Vendredi 5 mars 2021 ((rezonodwes.com))–

Cette année, les mobilisations en Haïti contre le gouvernement de Jovenel Moïse ont refait surface suite à sa tentative de s’accrocher au pouvoir en dépit de la fin de son mandat. La crise politique et sociale, aggravée par la pandémie, s’est prolongée ces dernières années. La noyade du FMI a conduit au désespoir de milliers de personnes vivant dans la pauvreté, ce qui a donné les premières manifestations contre l’augmentation du carburant en 2018, faisant chanceler le gouvernement Moïse avec la démission de plusieurs ministres.

Le journal a discuté de la situation en Haïti avec Lautaro Rivara, sociologue et journaliste, qui connaît la réalité politique et sociale du pays, ancien brigadiste appartenant à « La Via Campesina ». Lautaro Rivara est actuellement en Haiti pays et fournit au Journal des informations de première main sur la situation actuelle.

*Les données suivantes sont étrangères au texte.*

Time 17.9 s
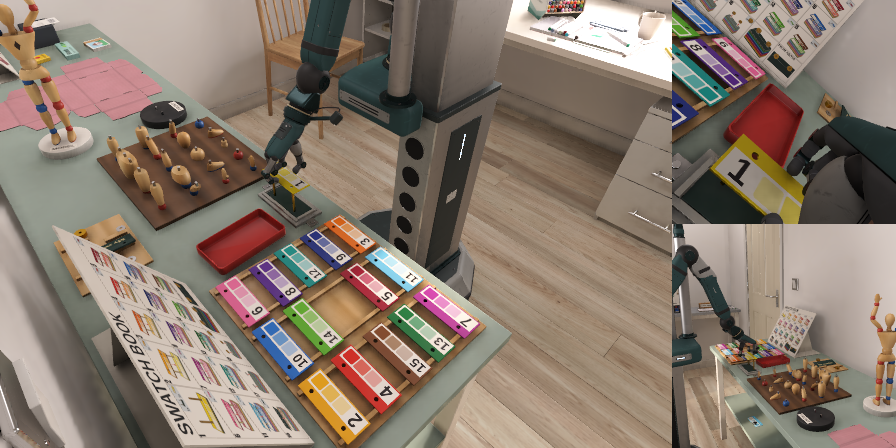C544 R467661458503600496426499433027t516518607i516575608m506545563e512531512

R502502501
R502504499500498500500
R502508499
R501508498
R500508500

Dans cet entretien, Lautaro Rivara affirme qu’il existe un accord tacite mais assez clair de la part des États-Unis qui implique de garantir à Moise une immunité complète à la fin de son mandat, ce qui dans l’histoire du pays a généralement impliqué l’octroi de visas pour ces dirigeants serviles et leurs familles et la promesse d’une vie confortable quelque part aux États-Unis.

La Izquierda : La première question est que vous nous dites ce qui se passe en Haïti ces jours-ci?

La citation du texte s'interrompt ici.